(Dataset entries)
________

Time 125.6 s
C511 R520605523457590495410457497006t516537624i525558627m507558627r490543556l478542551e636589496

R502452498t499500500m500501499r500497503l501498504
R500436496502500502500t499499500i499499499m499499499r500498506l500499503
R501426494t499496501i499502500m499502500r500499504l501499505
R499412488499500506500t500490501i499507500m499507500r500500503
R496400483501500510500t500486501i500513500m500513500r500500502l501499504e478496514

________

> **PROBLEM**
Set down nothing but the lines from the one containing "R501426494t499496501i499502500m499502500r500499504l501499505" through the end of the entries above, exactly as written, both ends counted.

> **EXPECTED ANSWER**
R501426494t499496501i499502500m499502500r500499504l501499505
R499412488499500506500t500490501i499507500m499507500r500500503
R496400483501500510500t500486501i500513500m500513500r500500502l501499504e478496514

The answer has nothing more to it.